Миллионы светлых, благостных ликов, миллионы лучезарных одежд…
И чем выше – тем благостнее, чем выше – тем лучезарнее!..
«Добрая мать» – выше всех… «Добрая мать», от которой в бесконечное пространство лучится ослепляющее сияние, и с нею Христос, покрытый ранами, Христос, возлюбивший глупых, слабых детей… Федька видит Христа, и Он видит Федьку… Федька замечает светлый венец из слез, точно весь осыпанный искрами, в руках у Него… Федька протягивает к Нему руки, забывая о баране; но баран тут же, он радостно блеет, постукивает серебряными копытцами в серебряное облако и светится еще красивее своею белою шерсткою.

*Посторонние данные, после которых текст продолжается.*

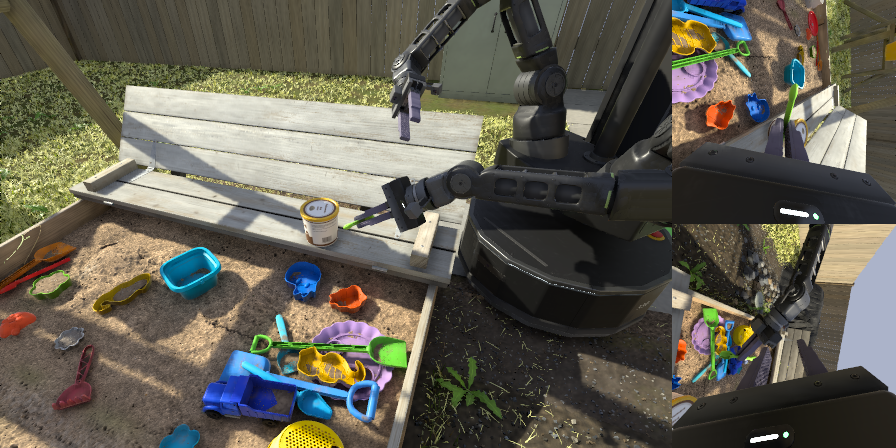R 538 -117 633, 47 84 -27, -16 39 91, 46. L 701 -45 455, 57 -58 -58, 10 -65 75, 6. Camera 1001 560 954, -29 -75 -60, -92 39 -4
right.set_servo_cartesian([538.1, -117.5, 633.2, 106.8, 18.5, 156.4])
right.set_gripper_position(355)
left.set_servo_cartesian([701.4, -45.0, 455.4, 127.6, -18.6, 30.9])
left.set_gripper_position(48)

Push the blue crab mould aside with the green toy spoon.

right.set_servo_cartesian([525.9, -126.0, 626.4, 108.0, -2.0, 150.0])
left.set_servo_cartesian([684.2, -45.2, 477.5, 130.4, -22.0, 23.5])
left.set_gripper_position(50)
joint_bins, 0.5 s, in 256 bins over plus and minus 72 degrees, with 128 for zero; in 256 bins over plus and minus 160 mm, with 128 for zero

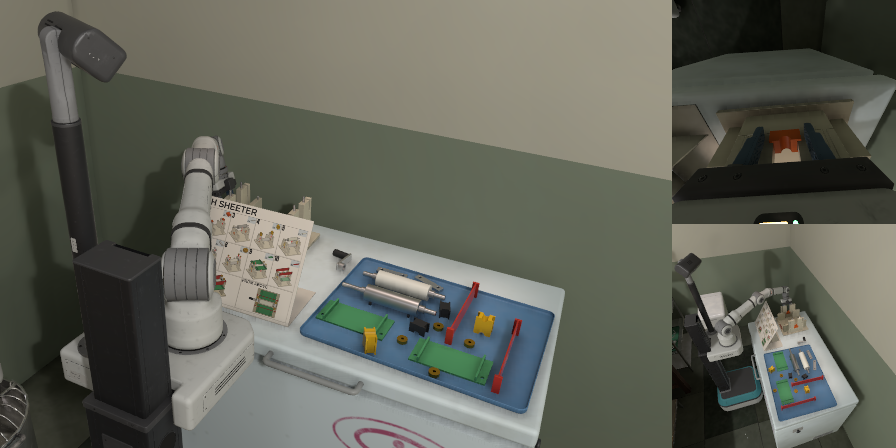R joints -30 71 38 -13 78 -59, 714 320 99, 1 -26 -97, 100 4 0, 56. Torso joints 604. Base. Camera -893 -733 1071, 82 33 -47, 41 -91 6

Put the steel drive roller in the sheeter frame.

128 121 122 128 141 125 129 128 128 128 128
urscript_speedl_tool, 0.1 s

– Тебя мучили – и я полюбила тебя!.. Тебя бросили – и я взяла тебя… Там – ты был один, здесь – вот семья твоя… Вот твой брат, а я твоя мать! Приди ко мне, измученный! Отдохни здесь, униженный!…
И чудные, божественные руки берут Федьку, и чудные, божественные уста целуют его грязное, все покрытое синяками и шрамами личико…
И плачет, опять плачет глупый Федька, но на этот раз счастливыми слезами…
Сквозь бесконечность падают эти слезы тяжелыми, черными снами на землю, к злым и бездушным; ясными, сладкими видениями слетают к усталым страдальцам и, словно пчелы, роятся над их изголовьями… И вздрагивают во сне мучители и палачи, и когда тело их спит – ядовитое сознание своей мерзости и злобы, точно змея, вползает в их сердце… Улыбаются дивным видениям измученные дети, радостно улыбаются и, прислушиваясь к ласковому шепоту светлых призраков, забывают свои страдания…
Только одна несчастная мать, бросившая своего ребенка, носится теперь по туманным, мглистым улицам спящего города, и в вое метели резко слышатся ее отчаянные крики… Федька и на нее бы капнул своею целительною слезою, но он ее не знает и никогда не знал… Он пошел от двух теток, у него не было матери…
Детский праздник кончился… Елка потухла, игрушки были розданы, причем баран достался на долю маленькому Макиавелли в красном платьице и красных бантиках. Крошечному мальчугану не пришлось разлучать пляшущего джиг араба с его шарманкой, потому что и тот, и другая достались ему в бесспорное обладание… Спящая царевна так и не узнала, сколько часов, потому что ее завернули в бумагу и передали розовой девочке, оставшейся недовольною этим подарком. Еще бы! Разве она маленькая? Ей уж десять лет, и она мечтала о гусаре, сидевшем на коне с палашом на боку!.. К сожалению, гусар достался той, которая не в состоянии была оценить его красоты и мундира. Его прямо за голову забрала и тащит ногами по полу крошечная букашка, похожая, со своим хохолком на голове, на попугая… Розовая девочка предложила ей в обмен спящую царевну; но «попугай», воображая, что у него хотят отнять гусара, так впился ему пальцами в лицо, что бедному красавцу, верно, стало очень больно. Где-то, в куче детей, все еще жаловался паяц всеми своими бубенчиками на страшную грудную боль!..
Стали разъезжаться…
Вышла одна мать с закутанным ребенком на улицу… Вышла и остановилась, и хочется ей крикнуть, да точно в груди силы нет.
– Господи! – только и могла проговорить она. – Вот ужас-то!
У уличной тумбы, почти засыпанной мягким белым снегом, сидел замерзший мальчик; снег опушил ему веки и искрился на его лице, спокойном, точно улыбающемся… Руки мальчика крепко вцепились в шерсть свернувшейся у его ног собачонки, которая только повиливала хвостом, глядя на испуганные лица окружавших ее людей…
– Господи! Да что же это! – повторяли хором остальные, глядя на бездыханного Федьку…
Мертвый мальчик до конца исполнил свое назначение. Когда дворник укладывал на извозчика его комочком свернувшееся и окостеневшее тельце, мать, желая запечатлеть в душе своих девочек правила нравственности, произнесла, указывая на глупого Федьку:
– Видите, детки, до чего доводит леность, праздность и непослушание!